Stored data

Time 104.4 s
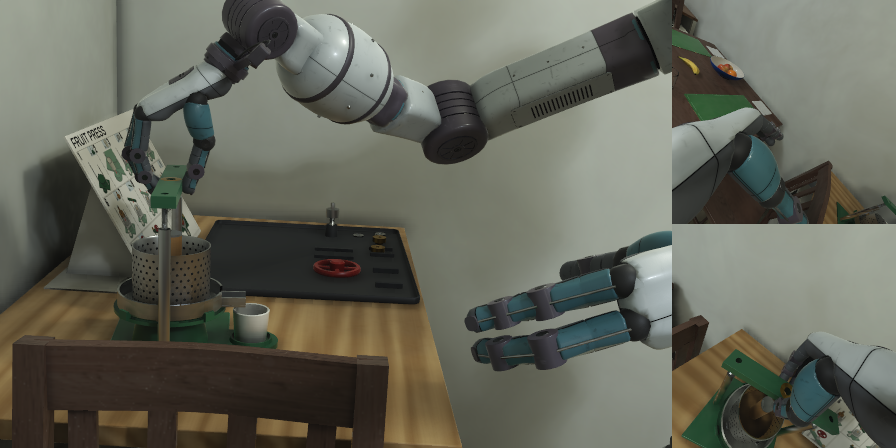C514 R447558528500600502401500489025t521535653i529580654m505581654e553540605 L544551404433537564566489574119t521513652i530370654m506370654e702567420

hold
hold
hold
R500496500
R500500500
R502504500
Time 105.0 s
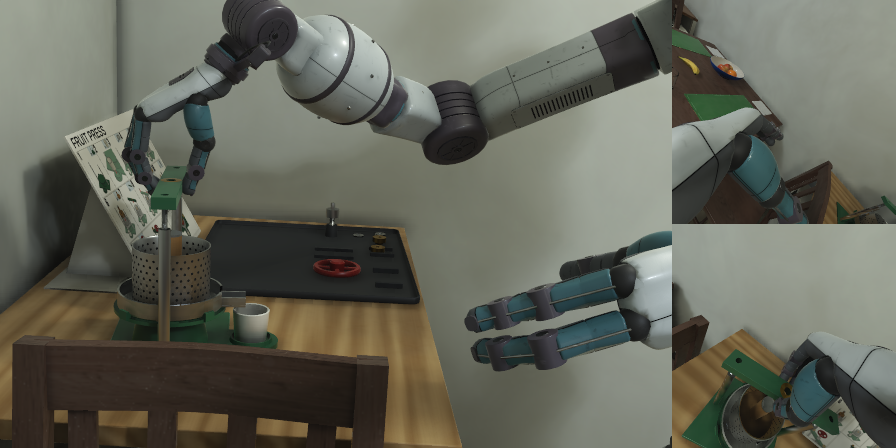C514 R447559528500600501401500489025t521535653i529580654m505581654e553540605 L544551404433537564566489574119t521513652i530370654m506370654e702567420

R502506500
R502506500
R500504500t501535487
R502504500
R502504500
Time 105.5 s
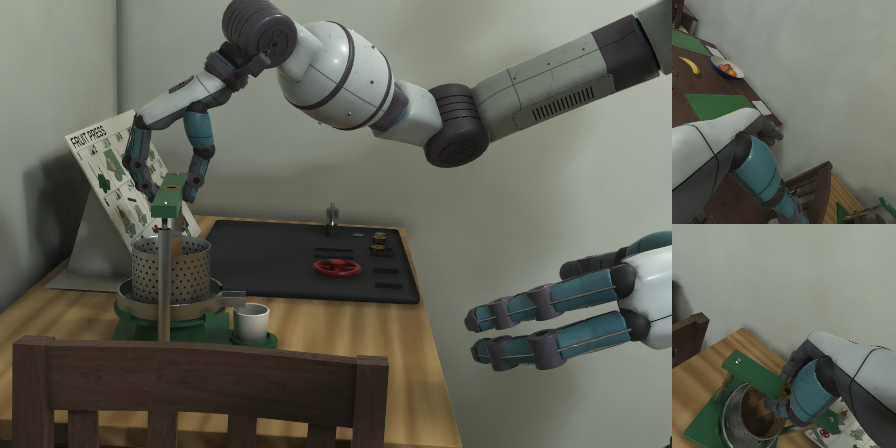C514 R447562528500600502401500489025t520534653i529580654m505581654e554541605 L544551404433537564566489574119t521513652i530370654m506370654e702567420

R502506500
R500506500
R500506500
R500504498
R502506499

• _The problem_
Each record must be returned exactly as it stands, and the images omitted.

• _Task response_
Time 104.4 s
C514 R447558528500600502401500489025t521535653i529580654m505581654e553540605 L544551404433537564566489574119t521513652i530370654m506370654e702567420

hold
hold
hold
R500496500
R500500500
R502504500
Time 105.0 s
C514 R447559528500600501401500489025t521535653i529580654m505581654e553540605 L544551404433537564566489574119t521513652i530370654m506370654e702567420

R502506500
R502506500
R500504500t501535487
R502504500
R502504500
Time 105.5 s
C514 R447562528500600502401500489025t520534653i529580654m505581654e554541605 L544551404433537564566489574119t521513652i530370654m506370654e702567420

R502506500
R500506500
R500506500
R500504498
R502506499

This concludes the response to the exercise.